What do people really mean by a “custom overlay tool”?

When creators in the United States search for a "custom overlay tool," they’re usually after two things:

  1. A way to design graphics like frames, lower thirds, and call-to-action bars.
  2. A reliable place to manage and turn those graphics on and off during the show.

Design apps like Canva or Photoshop can handle the first part, but they don’t run your actual broadcast. At StreamYard, we see overlays as part of the production workflow itself, not a separate app: you upload them to the studio, organize them per show, and toggle them live with one click while you’re streaming. (StreamYard)

For most creators, that all-in-one flow—design elsewhere if you like, control overlays in the same browser tab where you host—is far simpler than juggling separate overlay software plus separate streaming software.

How does StreamYard handle custom overlays day to day?

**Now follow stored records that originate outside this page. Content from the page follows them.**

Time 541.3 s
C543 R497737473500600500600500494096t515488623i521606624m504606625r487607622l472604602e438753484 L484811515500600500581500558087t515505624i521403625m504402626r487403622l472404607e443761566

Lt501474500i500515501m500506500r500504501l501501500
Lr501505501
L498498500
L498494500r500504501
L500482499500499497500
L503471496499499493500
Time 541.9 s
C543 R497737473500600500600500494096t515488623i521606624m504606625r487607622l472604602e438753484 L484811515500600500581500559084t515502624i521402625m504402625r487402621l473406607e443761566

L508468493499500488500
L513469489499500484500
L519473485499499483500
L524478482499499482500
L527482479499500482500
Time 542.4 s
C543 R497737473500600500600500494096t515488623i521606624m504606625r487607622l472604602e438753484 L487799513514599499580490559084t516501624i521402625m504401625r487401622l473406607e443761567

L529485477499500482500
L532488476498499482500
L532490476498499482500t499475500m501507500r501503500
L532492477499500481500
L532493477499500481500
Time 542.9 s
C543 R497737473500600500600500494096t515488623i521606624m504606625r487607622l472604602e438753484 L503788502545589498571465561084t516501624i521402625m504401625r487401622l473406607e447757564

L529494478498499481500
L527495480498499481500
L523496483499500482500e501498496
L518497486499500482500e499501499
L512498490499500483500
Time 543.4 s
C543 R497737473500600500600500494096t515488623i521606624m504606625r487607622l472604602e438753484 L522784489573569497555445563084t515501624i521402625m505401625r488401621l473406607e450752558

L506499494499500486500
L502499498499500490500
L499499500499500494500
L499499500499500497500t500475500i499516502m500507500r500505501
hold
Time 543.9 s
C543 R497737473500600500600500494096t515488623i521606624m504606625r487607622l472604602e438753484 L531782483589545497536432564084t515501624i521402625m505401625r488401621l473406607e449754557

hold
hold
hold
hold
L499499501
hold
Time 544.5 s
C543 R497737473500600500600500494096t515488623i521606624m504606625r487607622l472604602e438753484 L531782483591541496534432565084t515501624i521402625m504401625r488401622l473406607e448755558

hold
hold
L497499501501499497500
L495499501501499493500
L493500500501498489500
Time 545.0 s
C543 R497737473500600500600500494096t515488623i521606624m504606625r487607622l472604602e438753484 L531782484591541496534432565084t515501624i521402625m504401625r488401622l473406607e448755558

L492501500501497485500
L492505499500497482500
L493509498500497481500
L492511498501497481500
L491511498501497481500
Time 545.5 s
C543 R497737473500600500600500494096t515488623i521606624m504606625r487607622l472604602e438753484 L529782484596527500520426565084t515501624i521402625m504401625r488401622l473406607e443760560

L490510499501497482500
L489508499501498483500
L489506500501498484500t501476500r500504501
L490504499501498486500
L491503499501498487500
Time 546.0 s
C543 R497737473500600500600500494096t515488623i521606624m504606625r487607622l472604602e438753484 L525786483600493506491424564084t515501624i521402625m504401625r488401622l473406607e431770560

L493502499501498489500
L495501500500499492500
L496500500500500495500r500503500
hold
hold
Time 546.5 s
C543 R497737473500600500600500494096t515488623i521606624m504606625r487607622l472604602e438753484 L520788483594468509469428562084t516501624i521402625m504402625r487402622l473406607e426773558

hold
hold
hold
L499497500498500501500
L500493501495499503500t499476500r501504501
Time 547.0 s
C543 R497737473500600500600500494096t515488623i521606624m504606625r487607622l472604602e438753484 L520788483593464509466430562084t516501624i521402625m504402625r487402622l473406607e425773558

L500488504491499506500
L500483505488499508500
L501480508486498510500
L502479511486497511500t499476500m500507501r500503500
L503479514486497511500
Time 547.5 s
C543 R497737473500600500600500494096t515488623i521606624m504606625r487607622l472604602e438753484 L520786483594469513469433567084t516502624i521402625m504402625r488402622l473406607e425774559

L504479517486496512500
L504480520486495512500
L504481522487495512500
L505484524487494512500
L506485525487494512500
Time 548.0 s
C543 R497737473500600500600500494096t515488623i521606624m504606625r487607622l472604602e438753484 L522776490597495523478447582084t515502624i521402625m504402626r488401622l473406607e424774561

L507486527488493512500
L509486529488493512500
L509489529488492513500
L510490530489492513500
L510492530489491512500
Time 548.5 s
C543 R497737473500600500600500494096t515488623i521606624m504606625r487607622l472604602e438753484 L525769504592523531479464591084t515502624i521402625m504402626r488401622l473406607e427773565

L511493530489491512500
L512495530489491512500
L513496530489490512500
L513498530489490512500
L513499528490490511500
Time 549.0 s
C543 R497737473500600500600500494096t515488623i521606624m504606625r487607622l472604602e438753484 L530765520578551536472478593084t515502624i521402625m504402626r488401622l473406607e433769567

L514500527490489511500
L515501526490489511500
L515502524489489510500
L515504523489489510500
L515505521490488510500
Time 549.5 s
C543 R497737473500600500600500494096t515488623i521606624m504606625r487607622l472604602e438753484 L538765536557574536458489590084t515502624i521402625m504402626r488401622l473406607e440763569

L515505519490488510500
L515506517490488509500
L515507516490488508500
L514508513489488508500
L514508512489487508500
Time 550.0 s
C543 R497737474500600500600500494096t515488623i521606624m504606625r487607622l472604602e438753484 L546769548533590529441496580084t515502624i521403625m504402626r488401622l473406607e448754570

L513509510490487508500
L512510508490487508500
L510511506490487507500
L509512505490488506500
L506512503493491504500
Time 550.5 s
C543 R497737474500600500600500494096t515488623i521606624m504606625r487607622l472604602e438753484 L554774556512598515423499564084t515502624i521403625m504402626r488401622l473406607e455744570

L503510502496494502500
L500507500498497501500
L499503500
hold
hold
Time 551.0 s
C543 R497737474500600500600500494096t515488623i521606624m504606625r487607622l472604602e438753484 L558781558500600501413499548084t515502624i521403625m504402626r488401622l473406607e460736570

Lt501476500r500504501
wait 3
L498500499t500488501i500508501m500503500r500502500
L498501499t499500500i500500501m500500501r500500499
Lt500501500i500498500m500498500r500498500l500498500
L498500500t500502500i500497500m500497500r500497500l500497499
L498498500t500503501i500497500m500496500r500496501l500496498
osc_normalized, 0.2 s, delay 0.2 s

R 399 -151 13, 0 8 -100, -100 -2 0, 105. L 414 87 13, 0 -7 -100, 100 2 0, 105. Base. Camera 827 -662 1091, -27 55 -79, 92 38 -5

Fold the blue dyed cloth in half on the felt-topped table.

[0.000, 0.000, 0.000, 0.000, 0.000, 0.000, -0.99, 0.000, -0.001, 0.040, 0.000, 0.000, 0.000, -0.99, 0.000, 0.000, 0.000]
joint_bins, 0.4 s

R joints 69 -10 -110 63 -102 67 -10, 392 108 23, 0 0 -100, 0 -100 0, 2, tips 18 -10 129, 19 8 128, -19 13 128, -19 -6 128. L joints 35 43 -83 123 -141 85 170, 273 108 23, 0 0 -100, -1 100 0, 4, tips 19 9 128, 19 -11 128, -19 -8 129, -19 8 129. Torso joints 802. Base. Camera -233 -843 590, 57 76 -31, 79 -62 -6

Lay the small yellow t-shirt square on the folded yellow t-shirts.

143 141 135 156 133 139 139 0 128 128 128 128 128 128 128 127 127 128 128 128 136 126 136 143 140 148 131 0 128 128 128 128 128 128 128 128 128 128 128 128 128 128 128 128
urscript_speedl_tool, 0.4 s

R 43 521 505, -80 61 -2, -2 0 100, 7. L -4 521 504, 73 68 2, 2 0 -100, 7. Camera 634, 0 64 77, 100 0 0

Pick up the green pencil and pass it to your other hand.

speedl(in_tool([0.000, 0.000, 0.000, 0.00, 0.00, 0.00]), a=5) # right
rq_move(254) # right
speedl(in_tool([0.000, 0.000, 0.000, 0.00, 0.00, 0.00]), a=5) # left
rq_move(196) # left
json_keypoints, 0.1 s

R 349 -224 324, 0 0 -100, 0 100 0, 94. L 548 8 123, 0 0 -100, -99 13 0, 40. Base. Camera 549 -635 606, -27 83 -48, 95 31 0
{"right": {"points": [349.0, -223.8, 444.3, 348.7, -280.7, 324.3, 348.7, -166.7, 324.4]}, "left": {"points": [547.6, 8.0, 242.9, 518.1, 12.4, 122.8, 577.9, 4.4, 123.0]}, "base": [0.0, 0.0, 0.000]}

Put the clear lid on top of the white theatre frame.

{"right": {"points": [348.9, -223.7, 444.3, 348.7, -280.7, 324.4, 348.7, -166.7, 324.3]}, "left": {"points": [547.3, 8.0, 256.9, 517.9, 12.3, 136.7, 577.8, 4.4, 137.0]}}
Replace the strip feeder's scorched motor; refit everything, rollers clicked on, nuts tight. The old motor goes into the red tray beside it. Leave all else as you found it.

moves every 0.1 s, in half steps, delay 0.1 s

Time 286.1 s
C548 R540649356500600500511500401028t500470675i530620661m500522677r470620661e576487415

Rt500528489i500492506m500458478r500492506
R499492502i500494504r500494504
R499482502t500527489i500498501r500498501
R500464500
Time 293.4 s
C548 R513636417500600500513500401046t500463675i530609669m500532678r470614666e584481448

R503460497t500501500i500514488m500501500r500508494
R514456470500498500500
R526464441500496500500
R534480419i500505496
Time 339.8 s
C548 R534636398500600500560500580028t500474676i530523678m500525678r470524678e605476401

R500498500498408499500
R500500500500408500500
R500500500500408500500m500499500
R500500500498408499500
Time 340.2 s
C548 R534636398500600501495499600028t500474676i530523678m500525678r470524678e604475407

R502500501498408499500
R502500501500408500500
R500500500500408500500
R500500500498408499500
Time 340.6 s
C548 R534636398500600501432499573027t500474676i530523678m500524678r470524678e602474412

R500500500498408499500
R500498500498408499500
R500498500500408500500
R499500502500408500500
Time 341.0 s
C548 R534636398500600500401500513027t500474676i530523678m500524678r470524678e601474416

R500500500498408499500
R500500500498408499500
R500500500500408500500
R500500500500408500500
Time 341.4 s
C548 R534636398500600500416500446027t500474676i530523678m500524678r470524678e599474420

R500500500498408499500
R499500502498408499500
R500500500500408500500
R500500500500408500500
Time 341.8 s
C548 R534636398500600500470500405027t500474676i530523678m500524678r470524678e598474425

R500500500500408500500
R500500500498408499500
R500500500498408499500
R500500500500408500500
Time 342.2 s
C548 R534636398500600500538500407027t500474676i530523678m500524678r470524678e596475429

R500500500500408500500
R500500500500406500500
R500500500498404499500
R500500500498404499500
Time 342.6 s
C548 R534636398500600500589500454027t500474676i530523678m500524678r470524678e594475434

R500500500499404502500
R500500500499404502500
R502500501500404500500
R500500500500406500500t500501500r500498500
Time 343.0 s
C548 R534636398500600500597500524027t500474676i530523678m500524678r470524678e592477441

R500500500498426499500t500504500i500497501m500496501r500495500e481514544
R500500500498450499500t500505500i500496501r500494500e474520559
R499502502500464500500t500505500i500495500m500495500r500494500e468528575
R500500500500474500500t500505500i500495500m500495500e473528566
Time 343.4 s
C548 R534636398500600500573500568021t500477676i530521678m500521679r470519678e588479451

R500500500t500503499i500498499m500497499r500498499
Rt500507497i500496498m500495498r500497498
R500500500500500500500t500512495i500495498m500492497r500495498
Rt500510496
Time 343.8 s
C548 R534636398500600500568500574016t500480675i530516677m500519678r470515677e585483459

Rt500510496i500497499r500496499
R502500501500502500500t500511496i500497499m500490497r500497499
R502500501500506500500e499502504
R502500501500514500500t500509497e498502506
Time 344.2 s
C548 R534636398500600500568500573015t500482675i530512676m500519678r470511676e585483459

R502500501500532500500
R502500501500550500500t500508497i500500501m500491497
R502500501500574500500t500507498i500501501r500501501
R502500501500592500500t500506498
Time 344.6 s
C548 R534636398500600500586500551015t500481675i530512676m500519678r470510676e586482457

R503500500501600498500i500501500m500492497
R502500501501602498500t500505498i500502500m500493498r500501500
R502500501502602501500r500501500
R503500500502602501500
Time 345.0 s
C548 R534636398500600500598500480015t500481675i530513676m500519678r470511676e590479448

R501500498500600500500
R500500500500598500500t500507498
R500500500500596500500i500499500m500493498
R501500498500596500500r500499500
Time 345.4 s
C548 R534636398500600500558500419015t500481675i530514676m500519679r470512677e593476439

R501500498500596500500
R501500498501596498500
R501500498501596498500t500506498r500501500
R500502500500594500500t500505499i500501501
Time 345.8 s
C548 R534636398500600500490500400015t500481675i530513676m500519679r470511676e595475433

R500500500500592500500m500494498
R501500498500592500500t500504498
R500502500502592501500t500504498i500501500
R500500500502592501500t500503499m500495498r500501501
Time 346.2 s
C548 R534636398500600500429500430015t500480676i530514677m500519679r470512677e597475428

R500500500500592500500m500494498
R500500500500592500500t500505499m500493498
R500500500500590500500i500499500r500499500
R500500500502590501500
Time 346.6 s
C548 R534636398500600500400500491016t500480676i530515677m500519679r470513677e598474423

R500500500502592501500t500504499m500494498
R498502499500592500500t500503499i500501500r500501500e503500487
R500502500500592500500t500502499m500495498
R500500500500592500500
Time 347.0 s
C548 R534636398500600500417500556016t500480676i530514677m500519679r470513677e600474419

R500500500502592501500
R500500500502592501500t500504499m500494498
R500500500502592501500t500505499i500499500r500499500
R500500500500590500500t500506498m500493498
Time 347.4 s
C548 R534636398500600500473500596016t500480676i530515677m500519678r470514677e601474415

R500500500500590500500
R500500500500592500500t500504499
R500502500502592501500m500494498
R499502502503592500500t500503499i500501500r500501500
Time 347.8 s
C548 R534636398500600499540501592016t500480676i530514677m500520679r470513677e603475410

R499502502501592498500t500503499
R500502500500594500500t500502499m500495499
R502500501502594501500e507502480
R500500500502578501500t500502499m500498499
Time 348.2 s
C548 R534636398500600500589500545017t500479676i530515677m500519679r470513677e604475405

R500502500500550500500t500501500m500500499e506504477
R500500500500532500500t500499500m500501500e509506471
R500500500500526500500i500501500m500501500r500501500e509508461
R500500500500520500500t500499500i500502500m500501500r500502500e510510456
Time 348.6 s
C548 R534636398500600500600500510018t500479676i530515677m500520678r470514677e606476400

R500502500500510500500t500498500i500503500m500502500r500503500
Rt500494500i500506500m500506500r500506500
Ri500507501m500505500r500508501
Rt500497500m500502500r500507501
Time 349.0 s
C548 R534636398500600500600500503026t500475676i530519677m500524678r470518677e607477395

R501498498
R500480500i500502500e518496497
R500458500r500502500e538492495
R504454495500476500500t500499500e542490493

On paid plans, you can upload your own custom overlays directly into the Overlays area inside Media Assets. Custom overlays are specifically flagged as a paid feature. (StreamYard Help Center)

Here’s the basic workflow:

  1. Open your StreamYard studio.
  2. In the right-hand panel, click Media Assets → Overlays.
  3. Upload your PNG, JPG, or GIF overlay.
  4. Click the overlay’s thumbnail to show or hide it instantly during your stream. (StreamYard Help Center)

StreamYard only shows one overlay at a time, which keeps things clean and avoids stacking multiple frames or banners that can clutter your show. (StreamYard Help Center)

If you want different “states” (for example, a countdown look, an interview look, and a solo teaching look), you create separate overlay files for each state and switch between them with a click. In practice, this ends up being faster than fiddling with layer visibility inside more complex production software.

What file sizes and dimensions should I use for overlays?

To keep things simple and reliable, use StreamYard’s recommended specs:

  • Canvas size: 1280 × 720 pixels (16:9) for overlays and backgrounds. (StreamYard Help Center)
  • File types: JPG, PNG, or GIF. PNG is ideal when you need transparent cutouts for cameras or screen shares. (StreamYard Help Center)
  • File size: Under 20 MB per overlay to help ensure smooth loading and switching. (StreamYard Help Center)

For animated GIF overlays, there are a couple of extra constraints:

If you’re coming from desktop tools that let you use very large, high-bitrate motion graphics, those limits might feel conservative. But they’re tuned for a browser-based studio that has to stay stable across a wide range of laptops, connections, and guests—so most creators find the trade-off worthwhile.

How do I create a transparent PNG overlay for StreamYard?

A transparent PNG overlay is basically a 16:9 canvas with “holes” cut out for your camera and screen share.

A simple workflow:

  1. Create a 1280×720 canvas in your favorite design tool.
  2. Add your frame elements: logo, borders, colors, segment labels.
  3. Delete or hide the fill where your cameras will go so that part is fully transparent.
  4. Export as PNG with transparency enabled.
  5. Upload to StreamYard under Media Assets → Overlays and test it with a dummy broadcast. (StreamYard Help Center)

Once it’s in your brand folder, that same overlay is available every time you spin up a new show from that studio—no need to rebuild scenes from scratch the way you might in more complex software.

How many overlays can I store, and how should I organize them?

If you produce more than one show or podcast, you’ll want a system. StreamYard gives you both capacity and structure:

  • You can upload up to 100 overlays per brand folder. (StreamYard Help Center)
  • You can create multiple brand folders (up to 10), which effectively lets you separate shows or clients.
  • Inside a folder, you can reorder overlays by dragging and dropping them so that your most-used graphics live at the top for quick access. (StreamYard Help Center)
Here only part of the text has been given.